The coefficient for RELATEDNESS is positive and highly significant in all models. RELATEDNESS has a considerable impact on the likelihood of a domain being chosen as a priority. The coefficient varies between 1.02 and 1.05 in the unconditional model, and between 1.06 and 1.08 in the conditional model. This implies that an increase of one unit in the relatedness of an economic domain to other economic domains in the region increases the odds of it being chosen as a priority by between 2 percent and 8 percent, depending on the model. Hence, regions are more likely to select priority areas when they have related capacities in other economic domains. This confirms H₁. Notably, the observed relations between RELATEDNESS and priority selection are stronger than those reported by Marrocu et al. (2020).

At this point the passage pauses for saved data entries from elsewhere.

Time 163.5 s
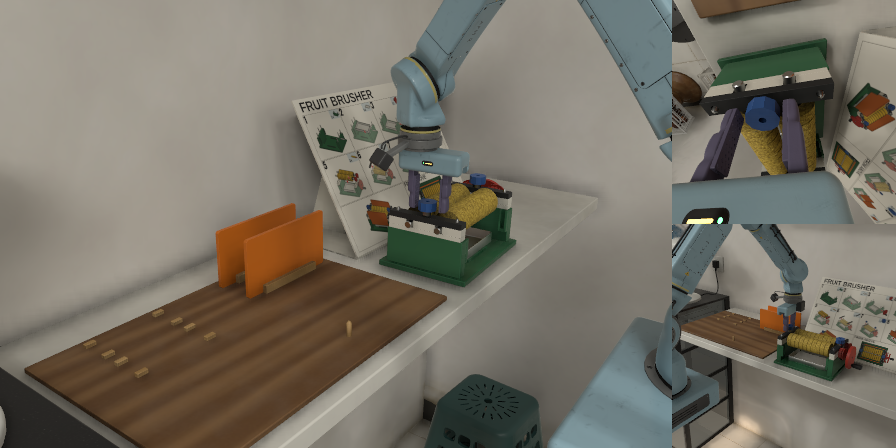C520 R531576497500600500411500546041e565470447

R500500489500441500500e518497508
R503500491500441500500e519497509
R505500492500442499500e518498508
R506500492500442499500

The coefficient for COMPLEXITY is also positive and significant at all levels, although generally at somewhat lower levels of significance. In particular, the significance level of the coefficient drops when we control for whether another region in the same country has chosen an economic domain as a priority (NAT.PRIO). The effect size is also notably lower than that of RELATEDNESS. In both models, a one-unit increase in the complexity of an economic domain is associated with an increase of between 1 percent and 2 percent in the odds of it being selected as a priority.⁶ These findings support H₂. Accordingly, both dimensions of the smart specialization framework (Balland et al. 2018a), RELATEDNESS and COMPLEXITY, whether by accident or design,⁷ influence the decision of whether an economic domain is chosen as a priority in regions’ smart specialization strategies.

However, the smart specialization framework also proposes an interaction between these two variables, that is, that regions should mainly select complex economic domains related to their current portfolio. To address this, we include an interaction between the two variables in the regression. The results do not show any evidence of an interaction between RELATEDNESS and COMPLEXITY. The interaction term is not significant, and if anything, it tends to be negative. Hence, regions are not more likely to prioritize complex economic domains that are related to their other economic domains than those that are not. While RELATEDNESS and COMPLEXITY individually are useful in predicting the likelihood of a domain being chosen as a priority, there is no positive interaction between the two. Regions tend to prioritize economic domains that are complex regardless of their relatedness, which reflects a tendency to pick winners regardless of the regional economic landscape—quite opposite to the aims of smart specialization (Fedeli et al. 2020). This aligns with the findings of Crescenzi, de Blasio, and Giua (2020) that some regions may select priority areas that are too advanced and, therefore, unrelated to their production system. They also tend to prioritize related economic domains regardless of their levels of complexity. Accordingly, in many instances, the chosen priority is unlikely to contribute to upgrading their economic basis—again, contrary to the aims of smart specialization. Accordingly, H₃ is rejected.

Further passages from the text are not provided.